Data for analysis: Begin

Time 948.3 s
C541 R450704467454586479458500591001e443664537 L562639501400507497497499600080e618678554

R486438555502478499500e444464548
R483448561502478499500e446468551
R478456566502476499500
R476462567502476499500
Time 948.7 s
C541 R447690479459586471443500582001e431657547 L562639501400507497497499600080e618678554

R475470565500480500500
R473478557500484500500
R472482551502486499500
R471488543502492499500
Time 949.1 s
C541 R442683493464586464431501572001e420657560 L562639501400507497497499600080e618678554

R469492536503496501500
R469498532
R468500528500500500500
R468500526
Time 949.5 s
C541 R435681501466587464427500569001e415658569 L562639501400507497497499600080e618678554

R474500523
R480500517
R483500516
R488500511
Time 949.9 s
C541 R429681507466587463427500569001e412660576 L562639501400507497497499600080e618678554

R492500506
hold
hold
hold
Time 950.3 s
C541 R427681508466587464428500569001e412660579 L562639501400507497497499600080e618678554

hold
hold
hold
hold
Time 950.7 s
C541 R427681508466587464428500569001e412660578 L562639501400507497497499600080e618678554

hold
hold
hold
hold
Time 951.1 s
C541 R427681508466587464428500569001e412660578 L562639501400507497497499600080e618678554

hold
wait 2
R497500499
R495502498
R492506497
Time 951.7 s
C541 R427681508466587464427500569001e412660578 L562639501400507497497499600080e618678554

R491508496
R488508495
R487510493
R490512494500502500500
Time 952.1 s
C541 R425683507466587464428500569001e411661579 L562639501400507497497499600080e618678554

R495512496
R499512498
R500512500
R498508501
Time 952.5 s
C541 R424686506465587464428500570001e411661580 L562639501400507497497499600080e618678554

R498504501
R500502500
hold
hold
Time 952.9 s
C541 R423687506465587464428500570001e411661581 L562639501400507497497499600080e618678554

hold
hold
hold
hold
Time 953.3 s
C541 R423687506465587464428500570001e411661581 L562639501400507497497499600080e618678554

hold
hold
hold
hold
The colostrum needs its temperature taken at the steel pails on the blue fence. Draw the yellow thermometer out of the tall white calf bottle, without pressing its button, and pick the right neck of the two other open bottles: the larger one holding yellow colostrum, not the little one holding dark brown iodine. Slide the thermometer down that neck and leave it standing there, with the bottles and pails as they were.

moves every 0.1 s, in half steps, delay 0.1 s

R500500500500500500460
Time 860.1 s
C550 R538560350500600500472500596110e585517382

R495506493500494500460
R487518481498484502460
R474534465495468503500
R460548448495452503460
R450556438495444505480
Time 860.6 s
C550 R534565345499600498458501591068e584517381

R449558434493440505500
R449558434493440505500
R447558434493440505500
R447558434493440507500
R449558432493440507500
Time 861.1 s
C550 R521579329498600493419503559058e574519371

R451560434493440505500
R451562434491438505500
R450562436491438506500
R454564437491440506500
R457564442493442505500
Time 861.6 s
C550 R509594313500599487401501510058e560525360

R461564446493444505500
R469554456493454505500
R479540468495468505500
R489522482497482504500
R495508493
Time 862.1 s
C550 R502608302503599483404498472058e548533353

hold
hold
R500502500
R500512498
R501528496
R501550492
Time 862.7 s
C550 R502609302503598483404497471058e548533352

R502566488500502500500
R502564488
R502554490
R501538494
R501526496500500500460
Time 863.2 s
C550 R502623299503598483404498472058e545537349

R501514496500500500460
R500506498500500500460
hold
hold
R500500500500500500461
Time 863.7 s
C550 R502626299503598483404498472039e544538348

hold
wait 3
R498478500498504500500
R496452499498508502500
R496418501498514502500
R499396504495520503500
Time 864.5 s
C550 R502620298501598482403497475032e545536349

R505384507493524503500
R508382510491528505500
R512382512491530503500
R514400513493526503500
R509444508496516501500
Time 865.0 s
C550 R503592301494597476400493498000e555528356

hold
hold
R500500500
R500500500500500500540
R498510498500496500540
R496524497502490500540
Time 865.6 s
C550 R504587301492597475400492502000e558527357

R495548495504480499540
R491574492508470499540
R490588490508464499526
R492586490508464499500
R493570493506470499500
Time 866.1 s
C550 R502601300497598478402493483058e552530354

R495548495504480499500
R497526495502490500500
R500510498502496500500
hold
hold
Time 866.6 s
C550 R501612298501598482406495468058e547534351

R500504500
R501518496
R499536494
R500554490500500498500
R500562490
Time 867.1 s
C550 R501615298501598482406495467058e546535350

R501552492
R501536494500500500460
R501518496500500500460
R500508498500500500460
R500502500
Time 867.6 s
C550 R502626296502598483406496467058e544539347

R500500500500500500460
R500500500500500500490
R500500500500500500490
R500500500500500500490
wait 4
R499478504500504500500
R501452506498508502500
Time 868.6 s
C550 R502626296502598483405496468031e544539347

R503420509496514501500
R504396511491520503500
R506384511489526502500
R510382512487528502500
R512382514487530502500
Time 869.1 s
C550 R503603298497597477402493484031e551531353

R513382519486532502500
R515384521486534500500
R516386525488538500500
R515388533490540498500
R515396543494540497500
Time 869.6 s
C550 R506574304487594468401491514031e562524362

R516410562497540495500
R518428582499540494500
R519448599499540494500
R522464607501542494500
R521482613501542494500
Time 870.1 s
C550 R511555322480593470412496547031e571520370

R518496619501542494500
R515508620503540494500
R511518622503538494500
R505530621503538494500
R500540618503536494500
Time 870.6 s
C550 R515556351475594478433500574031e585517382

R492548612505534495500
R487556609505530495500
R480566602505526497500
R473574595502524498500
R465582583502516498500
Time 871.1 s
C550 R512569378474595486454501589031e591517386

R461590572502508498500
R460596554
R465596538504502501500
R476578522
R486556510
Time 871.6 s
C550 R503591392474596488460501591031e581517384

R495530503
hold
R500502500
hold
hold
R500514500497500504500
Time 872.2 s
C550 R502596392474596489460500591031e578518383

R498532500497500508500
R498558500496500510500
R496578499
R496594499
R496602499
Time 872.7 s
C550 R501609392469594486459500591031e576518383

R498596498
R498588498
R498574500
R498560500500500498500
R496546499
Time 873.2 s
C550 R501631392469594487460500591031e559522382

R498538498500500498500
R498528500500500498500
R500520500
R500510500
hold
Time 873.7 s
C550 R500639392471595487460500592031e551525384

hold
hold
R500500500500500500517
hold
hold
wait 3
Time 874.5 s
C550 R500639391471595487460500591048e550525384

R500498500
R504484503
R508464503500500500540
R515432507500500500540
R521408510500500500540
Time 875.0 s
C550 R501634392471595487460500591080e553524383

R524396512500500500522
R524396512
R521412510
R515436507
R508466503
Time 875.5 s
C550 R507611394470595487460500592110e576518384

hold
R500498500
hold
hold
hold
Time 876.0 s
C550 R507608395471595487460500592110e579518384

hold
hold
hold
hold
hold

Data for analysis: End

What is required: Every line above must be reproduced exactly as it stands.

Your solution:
Time 948.3 s
C541 R450704467454586479458500591001e443664537 L562639501400507497497499600080e618678554

R486438555502478499500e444464548
R483448561502478499500e446468551
R478456566502476499500
R476462567502476499500
Time 948.7 s
C541 R447690479459586471443500582001e431657547 L562639501400507497497499600080e618678554

R475470565500480500500
R473478557500484500500
R472482551502486499500
R471488543502492499500
Time 949.1 s
C541 R442683493464586464431501572001e420657560 L562639501400507497497499600080e618678554

R469492536503496501500
R469498532
R468500528500500500500
R468500526
Time 949.5 s
C541 R435681501466587464427500569001e415658569 L562639501400507497497499600080e618678554

R474500523
R480500517
R483500516
R488500511
Time 949.9 s
C541 R429681507466587463427500569001e412660576 L562639501400507497497499600080e618678554

R492500506
hold
hold
hold
Time 950.3 s
C541 R427681508466587464428500569001e412660579 L562639501400507497497499600080e618678554

hold
hold
hold
hold
Time 950.7 s
C541 R427681508466587464428500569001e412660578 L562639501400507497497499600080e618678554

hold
hold
hold
hold
Time 951.1 s
C541 R427681508466587464428500569001e412660578 L562639501400507497497499600080e618678554

hold
wait 2
R497500499
R495502498
R492506497
Time 951.7 s
C541 R427681508466587464427500569001e412660578 L562639501400507497497499600080e618678554

R491508496
R488508495
R487510493
R490512494500502500500
Time 952.1 s
C541 R425683507466587464428500569001e411661579 L562639501400507497497499600080e618678554

R495512496
R499512498
R500512500
R498508501
Time 952.5 s
C541 R424686506465587464428500570001e411661580 L562639501400507497497499600080e618678554

R498504501
R500502500
hold
hold
Time 952.9 s
C541 R423687506465587464428500570001e411661581 L562639501400507497497499600080e618678554

hold
hold
hold
hold
Time 953.3 s
C541 R423687506465587464428500570001e411661581 L562639501400507497497499600080e618678554

hold
hold
hold
hold
The colostrum needs its temperature taken at the steel pails on the blue fence. Draw the yellow thermometer out of the tall white calf bottle, without pressing its button, and pick the right neck of the two other open bottles: the larger one holding yellow colostrum, not the little one holding dark brown iodine. Slide the thermometer down that neck and leave it standing there, with the bottles and pails as they were.

moves every 0.1 s, in half steps, delay 0.1 s

R500500500500500500460
Time 860.1 s
C550 R538560350500600500472500596110e585517382

R495506493500494500460
R487518481498484502460
R474534465495468503500
R460548448495452503460
R450556438495444505480
Time 860.6 s
C550 R534565345499600498458501591068e584517381

R449558434493440505500
R449558434493440505500
R447558434493440505500
R447558434493440507500
R449558432493440507500
Time 861.1 s
C550 R521579329498600493419503559058e574519371

R451560434493440505500
R451562434491438505500
R450562436491438506500
R454564437491440506500
R457564442493442505500
Time 861.6 s
C550 R509594313500599487401501510058e560525360

R461564446493444505500
R469554456493454505500
R479540468495468505500
R489522482497482504500
R495508493
Time 862.1 s
C550 R502608302503599483404498472058e548533353

hold
hold
R500502500
R500512498
R501528496
R501550492
Time 862.7 s
C550 R502609302503598483404497471058e548533352

R502566488500502500500
R502564488
R502554490
R501538494
R501526496500500500460
Time 863.2 s
C550 R502623299503598483404498472058e545537349

R501514496500500500460
R500506498500500500460
hold
hold
R500500500500500500461
Time 863.7 s
C550 R502626299503598483404498472039e544538348

hold
wait 3
R498478500498504500500
R496452499498508502500
R496418501498514502500
R499396504495520503500
Time 864.5 s
C550 R502620298501598482403497475032e545536349

R505384507493524503500
R508382510491528505500
R512382512491530503500
R514400513493526503500
R509444508496516501500
Time 865.0 s
C550 R503592301494597476400493498000e555528356

hold
hold
R500500500
R500500500500500500540
R498510498500496500540
R496524497502490500540
Time 865.6 s
C550 R504587301492597475400492502000e558527357

R495548495504480499540
R491574492508470499540
R490588490508464499526
R492586490508464499500
R493570493506470499500
Time 866.1 s
C550 R502601300497598478402493483058e552530354

R495548495504480499500
R497526495502490500500
R500510498502496500500
hold
hold
Time 866.6 s
C550 R501612298501598482406495468058e547534351

R500504500
R501518496
R499536494
R500554490500500498500
R500562490
Time 867.1 s
C550 R501615298501598482406495467058e546535350

R501552492
R501536494500500500460
R501518496500500500460
R500508498500500500460
R500502500
Time 867.6 s
C550 R502626296502598483406496467058e544539347

R500500500500500500460
R500500500500500500490
R500500500500500500490
R500500500500500500490
wait 4
R499478504500504500500
R501452506498508502500
Time 868.6 s
C550 R502626296502598483405496468031e544539347

R503420509496514501500
R504396511491520503500
R506384511489526502500
R510382512487528502500
R512382514487530502500
Time 869.1 s
C550 R503603298497597477402493484031e551531353

R513382519486532502500
R515384521486534500500
R516386525488538500500
R515388533490540498500
R515396543494540497500
Time 869.6 s
C550 R506574304487594468401491514031e562524362

R516410562497540495500
R518428582499540494500
R519448599499540494500
R522464607501542494500
R521482613501542494500
Time 870.1 s
C550 R511555322480593470412496547031e571520370

R518496619501542494500
R515508620503540494500
R511518622503538494500
R505530621503538494500
R500540618503536494500
Time 870.6 s
C550 R515556351475594478433500574031e585517382

R492548612505534495500
R487556609505530495500
R480566602505526497500
R473574595502524498500
R465582583502516498500
Time 871.1 s
C550 R512569378474595486454501589031e591517386

R461590572502508498500
R460596554
R465596538504502501500
R476578522
R486556510
Time 871.6 s
C550 R503591392474596488460501591031e581517384

R495530503
hold
R500502500
hold
hold
R500514500497500504500
Time 872.2 s
C550 R502596392474596489460500591031e578518383

R498532500497500508500
R498558500496500510500
R496578499
R496594499
R496602499
Time 872.7 s
C550 R501609392469594486459500591031e576518383

R498596498
R498588498
R498574500
R498560500500500498500
R496546499
Time 873.2 s
C550 R501631392469594487460500591031e559522382

R498538498500500498500
R498528500500500498500
R500520500
R500510500
hold
Time 873.7 s
C550 R500639392471595487460500592031e551525384

hold
hold
R500500500500500500517
hold
hold
wait 3
Time 874.5 s
C550 R500639391471595487460500591048e550525384

R500498500
R504484503
R508464503500500500540
R515432507500500500540
R521408510500500500540
Time 875.0 s
C550 R501634392471595487460500591080e553524383

R524396512500500500522
R524396512
R521412510
R515436507
R508466503
Time 875.5 s
C550 R507611394470595487460500592110e576518384

hold
R500498500
hold
hold
hold
Time 876.0 s
C550 R507608395471595487460500592110e579518384

hold
hold
hold
hold
hold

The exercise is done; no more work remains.